Tornato a Roma, Brjullov, nonostante la grave malattia, ancora continuò a lavorare, a progettare nuovi piani artistici. Dei suoi ultimi giorni ha parlato V.V.Stasov in una lettera dall’Italia al direttore della rivista “Otečestvennye zapiski”. Poco tempo fa ho trovato a Roma dei documenti sconosciuti, riguardanti la fine di Brjullov. Fra questi, un biglietto del dottore italiano, Masi, che curò Brjullov, indirizzato a Angelo Tittoni, nella casa di campagna del quale avvenne il fatto irreparabile. Su di un foglietto piegato più volte, evidentemente inviato in città tramite un messaggero occasionale o per mezzo di un conoscente, c’è scritto con una calligrafia larga:
Manziana, mercoledì
ore 2,45
Caro Angelino,
ieri il Professore è voluto tornare a Manziana, e oggi sta quasi morendo: l’emorragia cardiaca minaccia di ucciderlo. Vieni subito se vuoi vederlo vivo. Mi affretto.
Il tuo amico Masi
Nella parte superiore del foglietto Angelo Tittoni scrisse a matita: “Brjullov”.
Ma non riuscì a trovare vivo il pittore.
Un’altra lettera di Masi, trascritta in bella copia, ma evidentemente mai spedita, è indirizzata al medico pietroburghese M.A.Markus. La maggior parte di questa è dedicata a come Brjullov avesse intenzione di ringraziare Masi per i favori che gli erano stati fatti. Ma l’interesse particolare di questa lettera è racchiuso nella descrizione dettagliata delle circostanze della fine del pittore. I medici ai quali ho mostrato la fotocopia del documento sono riusciti a diagnosticare la malattia che si rivelò mortale per l’artista: aneurisma dell’aorta.
K.P.Brjullov, i cui lontani avi erano degli ugonotti francesi, è sepolto a Roma nel cimitero protestante di Monte Testaccio. Dall’entrata attuale, un po’ più a sinistra in terza fila si vede bene un grande monumento in marmo bianco, realizzato sulla base di un bozzetto dell’architetto A.F.Šurupov, con i bassorilievi su soggetti allegorici e il ritratto ad altorilievo di Brjullov, copiato dal famoso busto di I.P.Vitali.

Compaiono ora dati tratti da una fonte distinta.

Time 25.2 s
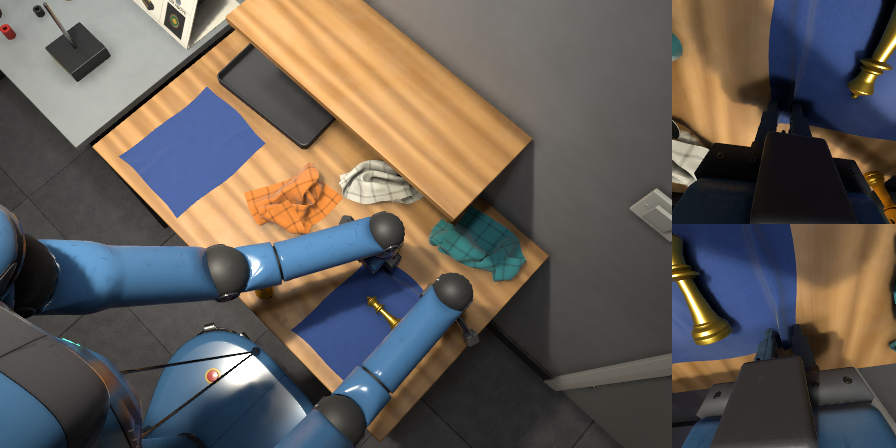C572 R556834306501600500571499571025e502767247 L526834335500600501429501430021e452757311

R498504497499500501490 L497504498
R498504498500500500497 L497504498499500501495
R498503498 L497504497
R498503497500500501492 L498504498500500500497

Cent’anni dopo, scaduto il termine d’affitto del terreno occupato dalla tomba, lo Stato Sovietico ha fatto un versamento affinché il monumento rimanesse per sempre.
Il cimitero di Monte Testaccio ha avuto il suo nome dal colle artificiale sorto nei pressi, sin dai tempi antichi, sulle rive del Tevere vicino al porto fluviale. Vi si gettavano le anfore (in latino “testa”) rotte, che erano servite come tara per la conservazione e il trasporto del vino, dell’olio di oliva e del grano. Coperto ormai da tempo di terra, sul colle sono cresciuti erba, cespugli e perfino alberi. Ma ancora adesso le piogge fanno affiorare, qua e là, mucchi di cocci di argilla “modellata ancora dagli schiavi di Roma”.

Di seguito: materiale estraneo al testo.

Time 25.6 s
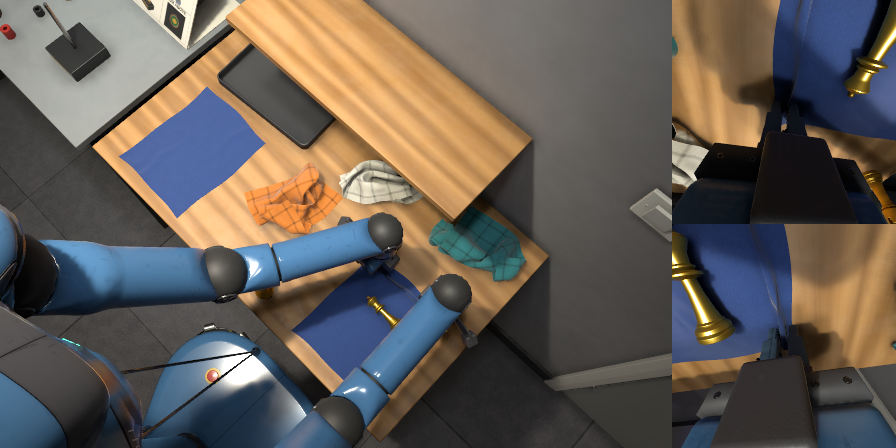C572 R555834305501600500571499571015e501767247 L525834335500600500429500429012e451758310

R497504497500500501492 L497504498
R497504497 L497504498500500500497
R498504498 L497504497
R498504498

Si dice che Brjullov volesse essere sepolto proprio qui. Poco prima della morte egli dipinse “Diana sulle ali della Notte”. Nella collezione dei suoi lavori di proprietà degli eredi di A.Tittoni non ho trovato questo disegno, ma esso è noto da una litografia e dal racconto di Stasov. Ecco come lo ha descritto l’ancor giovane critico russo: “La notte, donna meraviglia sotto le dita della quale vibrano le corde armoniose della lira, si libra silenziosamente in aria e sulle sue ali levate è distesa, riposando e addormentandosi, la luna, cioè Diana, che ha incrociato le mani sul petto, una sull’altra, e inclina al sonno in una indescrivibile posizione pigra del corpo. La Notte trasporta Diana su Roma immersa nel buio: si vedono i più famosi luoghi di Roma, si vede Monte Testaccio, e su di esso Brjullov ha fatto un segno, dicendo: “Qui sarà sepolto”. Nel dipinto c’è qualcosa di incredibilmente rasserenante, silenzioso. Può darsi che esattamente così armonica, silenziosa e rasserenante Brjullov immaginasse quella notte eterna da lui aspettata presto… Si sono esauditi sia il suo pensiero che il suo desiderio: l’armonica notte silenziosa di Roma e la luna romana in procinto di addormentarsi stanno per sempre su di lui e sul suo Monte Testaccio”.
Quanto a “tutti i luoghi famosi di Roma”, Stasov forse ha esagerato. Ad ogni modo nella litografia si vede solo la punta della piramide di Caio Cestio, sepolcro del tribuno romano, dietro la quale comincia il cimitero non cattolico, come esso ora ufficialmente si chiama.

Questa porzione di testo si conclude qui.